It might not be a case for freedom to be proud to defend. Someone might want to consider that in the name of freedom, the historic European struggle for liberty, equality and fraternity should now find expression in a dozen cartoons of Mohammed that have offended Muslims for their portrayal of their prophet, and others over their sense of what a cartoon should be. Because not even on the European side has anyone said they enjoyed the portrayal of Mohammed with a ticking bomb for a head. European editors have chosen to defend it as the "freedom to satirise". That inflation of language over content could be cartoon material too: this ugly image is now satire.

Court cases now could dig some underlying moral assumptions out from beneath a civilised Europe facing up to violent Islam. There is an undeniable fringe of violent Islamists in many parts of the Muslim world, but the record on the other side is not all clean either. More than 40,000 Iraqis were bombed to death as they fled back from Basra after the first Gulf war—the equivalent of shooting a defeated soldier in the back, the unthinkable by the oldest codes of war. The killing was stopped finally because it sickened the pilots. If an Arabic paper had then drawn a cartoon of Jesus Christ in the shape of a cruise missile, it would be a product of the ugly mind of an uncivilised Arab. One chap with a bomb is a terrorist; when you kill thousands from the air, it's a "taking out". What would be an expression of customary ugliness in an Arabic paper becomes in Europe an expression of freedom. It would be cartoonish to pretend this is satire.

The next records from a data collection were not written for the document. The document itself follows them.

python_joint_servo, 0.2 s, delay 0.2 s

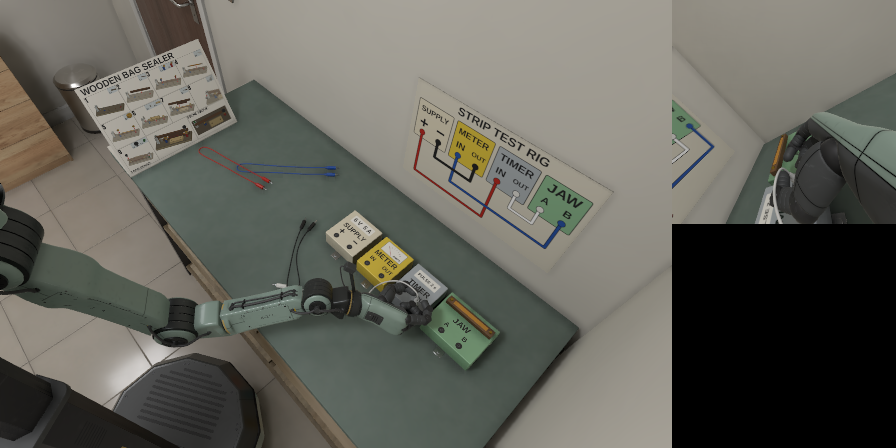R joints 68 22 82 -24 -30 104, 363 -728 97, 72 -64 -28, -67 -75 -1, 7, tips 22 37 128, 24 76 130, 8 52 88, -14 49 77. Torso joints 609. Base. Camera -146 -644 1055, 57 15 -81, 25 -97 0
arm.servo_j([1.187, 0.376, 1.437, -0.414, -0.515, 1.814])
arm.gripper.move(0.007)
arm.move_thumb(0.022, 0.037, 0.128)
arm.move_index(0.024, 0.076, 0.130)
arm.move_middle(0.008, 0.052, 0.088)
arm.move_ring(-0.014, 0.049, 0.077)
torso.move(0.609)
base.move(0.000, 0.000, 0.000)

The publication of the cartoons could translate inside a courtroom as premeditated provocation. Jan Lund, arts editor of Jyllands Posten, declared: "The intention was to provoke a debate about self-censorship in our coverage of Muslim issues." What this would do to Muslims was not considered. In effect: Here, I'll spit on you to show you how free I am.
"If this was so-called freedom of speech, it could still have ended with the publication in Denmark four months ago, but the re-publication in so many newspapers in Europe was mischievous," Shamsuddin Agha from the Indian Muslim Federation told Outlook. "Moving the courts now is the peaceful way to take this forward."